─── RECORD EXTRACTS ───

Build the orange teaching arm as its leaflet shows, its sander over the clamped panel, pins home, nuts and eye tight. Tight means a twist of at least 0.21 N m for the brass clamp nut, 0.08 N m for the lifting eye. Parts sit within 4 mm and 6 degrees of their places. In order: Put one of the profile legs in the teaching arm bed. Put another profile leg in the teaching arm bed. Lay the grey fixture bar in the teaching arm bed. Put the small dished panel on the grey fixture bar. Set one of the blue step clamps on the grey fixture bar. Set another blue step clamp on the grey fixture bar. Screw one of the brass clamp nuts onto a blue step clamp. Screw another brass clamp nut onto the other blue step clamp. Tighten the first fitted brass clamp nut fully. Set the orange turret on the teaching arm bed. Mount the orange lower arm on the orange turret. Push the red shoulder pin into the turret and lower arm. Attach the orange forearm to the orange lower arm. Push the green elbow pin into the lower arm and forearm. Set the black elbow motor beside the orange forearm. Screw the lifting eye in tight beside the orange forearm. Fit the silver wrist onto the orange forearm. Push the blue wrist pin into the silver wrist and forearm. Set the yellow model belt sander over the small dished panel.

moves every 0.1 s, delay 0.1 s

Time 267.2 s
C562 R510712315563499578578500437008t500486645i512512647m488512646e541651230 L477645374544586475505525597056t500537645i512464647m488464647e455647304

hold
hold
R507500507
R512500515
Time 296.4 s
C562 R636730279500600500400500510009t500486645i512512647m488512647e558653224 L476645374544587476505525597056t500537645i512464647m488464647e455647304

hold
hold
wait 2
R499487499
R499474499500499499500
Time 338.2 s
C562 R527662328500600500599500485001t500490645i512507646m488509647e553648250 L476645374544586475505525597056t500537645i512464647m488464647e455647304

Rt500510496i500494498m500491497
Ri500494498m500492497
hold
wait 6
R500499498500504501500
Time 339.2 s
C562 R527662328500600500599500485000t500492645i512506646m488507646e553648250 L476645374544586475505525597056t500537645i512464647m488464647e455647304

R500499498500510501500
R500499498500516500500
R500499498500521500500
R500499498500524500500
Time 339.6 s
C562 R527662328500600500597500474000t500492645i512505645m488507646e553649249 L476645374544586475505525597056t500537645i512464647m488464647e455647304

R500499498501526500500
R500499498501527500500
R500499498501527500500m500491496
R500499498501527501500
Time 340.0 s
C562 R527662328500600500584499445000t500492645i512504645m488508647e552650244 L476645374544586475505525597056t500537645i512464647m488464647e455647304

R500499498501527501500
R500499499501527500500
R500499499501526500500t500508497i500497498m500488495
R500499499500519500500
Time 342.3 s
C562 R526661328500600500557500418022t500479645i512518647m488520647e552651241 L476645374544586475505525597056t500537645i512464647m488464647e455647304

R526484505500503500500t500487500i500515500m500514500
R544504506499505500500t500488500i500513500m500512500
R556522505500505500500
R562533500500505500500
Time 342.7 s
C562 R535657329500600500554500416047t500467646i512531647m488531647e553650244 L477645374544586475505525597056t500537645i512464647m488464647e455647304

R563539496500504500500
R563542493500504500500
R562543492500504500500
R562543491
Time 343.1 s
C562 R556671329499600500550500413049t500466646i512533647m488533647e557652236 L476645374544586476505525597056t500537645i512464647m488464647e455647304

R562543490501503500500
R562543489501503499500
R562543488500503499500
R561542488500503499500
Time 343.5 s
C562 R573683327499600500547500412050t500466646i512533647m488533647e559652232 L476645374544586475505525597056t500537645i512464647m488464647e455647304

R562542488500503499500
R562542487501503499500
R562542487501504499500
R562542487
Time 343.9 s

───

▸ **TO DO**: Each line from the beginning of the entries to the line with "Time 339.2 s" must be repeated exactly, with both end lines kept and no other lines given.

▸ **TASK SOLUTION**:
Build the orange teaching arm as its leaflet shows, its sander over the clamped panel, pins home, nuts and eye tight. Tight means a twist of at least 0.21 N m for the brass clamp nut, 0.08 N m for the lifting eye. Parts sit within 4 mm and 6 degrees of their places. In order: Put one of the profile legs in the teaching arm bed. Put another profile leg in the teaching arm bed. Lay the grey fixture bar in the teaching arm bed. Put the small dished panel on the grey fixture bar. Set one of the blue step clamps on the grey fixture bar. Set another blue step clamp on the grey fixture bar. Screw one of the brass clamp nuts onto a blue step clamp. Screw another brass clamp nut onto the other blue step clamp. Tighten the first fitted brass clamp nut fully. Set the orange turret on the teaching arm bed. Mount the orange lower arm on the orange turret. Push the red shoulder pin into the turret and lower arm. Attach the orange forearm to the orange lower arm. Push the green elbow pin into the lower arm and forearm. Set the black elbow motor beside the orange forearm. Screw the lifting eye in tight beside the orange forearm. Fit the silver wrist onto the orange forearm. Push the blue wrist pin into the silver wrist and forearm. Set the yellow model belt sander over the small dished panel.

moves every 0.1 s, delay 0.1 s

Time 267.2 s
C562 R510712315563499578578500437008t500486645i512512647m488512646e541651230 L477645374544586475505525597056t500537645i512464647m488464647e455647304

hold
hold
R507500507
R512500515
Time 296.4 s
C562 R636730279500600500400500510009t500486645i512512647m488512647e558653224 L476645374544587476505525597056t500537645i512464647m488464647e455647304

hold
hold
wait 2
R499487499
R499474499500499499500
Time 338.2 s
C562 R527662328500600500599500485001t500490645i512507646m488509647e553648250 L476645374544586475505525597056t500537645i512464647m488464647e455647304

Rt500510496i500494498m500491497
Ri500494498m500492497
hold
wait 6
R500499498500504501500
Time 339.2 s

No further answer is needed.